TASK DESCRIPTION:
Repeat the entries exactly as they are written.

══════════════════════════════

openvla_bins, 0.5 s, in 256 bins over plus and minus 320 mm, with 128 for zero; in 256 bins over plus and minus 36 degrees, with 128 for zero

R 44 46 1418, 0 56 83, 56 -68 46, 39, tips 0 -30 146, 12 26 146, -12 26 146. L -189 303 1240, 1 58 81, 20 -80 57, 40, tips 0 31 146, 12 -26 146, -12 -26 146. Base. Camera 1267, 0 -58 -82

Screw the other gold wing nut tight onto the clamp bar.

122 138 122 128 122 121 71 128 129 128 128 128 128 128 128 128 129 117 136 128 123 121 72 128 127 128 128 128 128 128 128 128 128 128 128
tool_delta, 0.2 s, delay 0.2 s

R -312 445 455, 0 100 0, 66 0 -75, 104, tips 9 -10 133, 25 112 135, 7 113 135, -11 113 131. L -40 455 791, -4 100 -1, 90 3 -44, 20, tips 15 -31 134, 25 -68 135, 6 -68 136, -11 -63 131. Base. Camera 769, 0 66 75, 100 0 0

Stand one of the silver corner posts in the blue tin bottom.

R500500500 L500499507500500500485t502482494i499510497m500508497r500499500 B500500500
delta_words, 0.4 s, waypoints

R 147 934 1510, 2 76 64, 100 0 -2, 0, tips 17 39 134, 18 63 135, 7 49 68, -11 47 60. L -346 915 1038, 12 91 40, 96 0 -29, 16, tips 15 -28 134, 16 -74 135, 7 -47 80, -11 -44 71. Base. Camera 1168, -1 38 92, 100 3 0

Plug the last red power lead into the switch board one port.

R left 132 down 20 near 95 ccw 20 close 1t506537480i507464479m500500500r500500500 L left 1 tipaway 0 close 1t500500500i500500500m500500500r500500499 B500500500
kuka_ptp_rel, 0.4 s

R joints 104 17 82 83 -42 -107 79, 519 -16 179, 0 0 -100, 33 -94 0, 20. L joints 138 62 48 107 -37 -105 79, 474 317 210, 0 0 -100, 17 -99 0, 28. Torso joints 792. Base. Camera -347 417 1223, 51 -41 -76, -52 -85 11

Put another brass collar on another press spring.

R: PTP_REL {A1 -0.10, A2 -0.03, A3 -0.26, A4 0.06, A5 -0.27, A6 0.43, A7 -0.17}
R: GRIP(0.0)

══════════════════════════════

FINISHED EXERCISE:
openvla_bins, 0.5 s, in 256 bins over plus and minus 320 mm, with 128 for zero; in 256 bins over plus and minus 36 degrees, with 128 for zero

R 44 46 1418, 0 56 83, 56 -68 46, 39, tips 0 -30 146, 12 26 146, -12 26 146. L -189 303 1240, 1 58 81, 20 -80 57, 40, tips 0 31 146, 12 -26 146, -12 -26 146. Base. Camera 1267, 0 -58 -82

Screw the other gold wing nut tight onto the clamp bar.

122 138 122 128 122 121 71 128 129 128 128 128 128 128 128 128 129 117 136 128 123 121 72 128 127 128 128 128 128 128 128 128 128 128 128
tool_delta, 0.2 s, delay 0.2 s

R -312 445 455, 0 100 0, 66 0 -75, 104, tips 9 -10 133, 25 112 135, 7 113 135, -11 113 131. L -40 455 791, -4 100 -1, 90 3 -44, 20, tips 15 -31 134, 25 -68 135, 6 -68 136, -11 -63 131. Base. Camera 769, 0 66 75, 100 0 0

Stand one of the silver corner posts in the blue tin bottom.

R500500500 L500499507500500500485t502482494i499510497m500508497r500499500 B500500500
delta_words, 0.4 s, waypoints

R 147 934 1510, 2 76 64, 100 0 -2, 0, tips 17 39 134, 18 63 135, 7 49 68, -11 47 60. L -346 915 1038, 12 91 40, 96 0 -29, 16, tips 15 -28 134, 16 -74 135, 7 -47 80, -11 -44 71. Base. Camera 1168, -1 38 92, 100 3 0

Plug the last red power lead into the switch board one port.

R left 132 down 20 near 95 ccw 20 close 1t506537480i507464479m500500500r500500500 L left 1 tipaway 0 close 1t500500500i500500500m500500500r500500499 B500500500
kuka_ptp_rel, 0.4 s

R joints 104 17 82 83 -42 -107 79, 519 -16 179, 0 0 -100, 33 -94 0, 20. L joints 138 62 48 107 -37 -105 79, 474 317 210, 0 0 -100, 17 -99 0, 28. Torso joints 792. Base. Camera -347 417 1223, 51 -41 -76, -52 -85 11

Put another brass collar on another press spring.

R: PTP_REL {A1 -0.10, A2 -0.03, A3 -0.26, A4 0.06, A5 -0.27, A6 0.43, A7 -0.17}
R: GRIP(0.0)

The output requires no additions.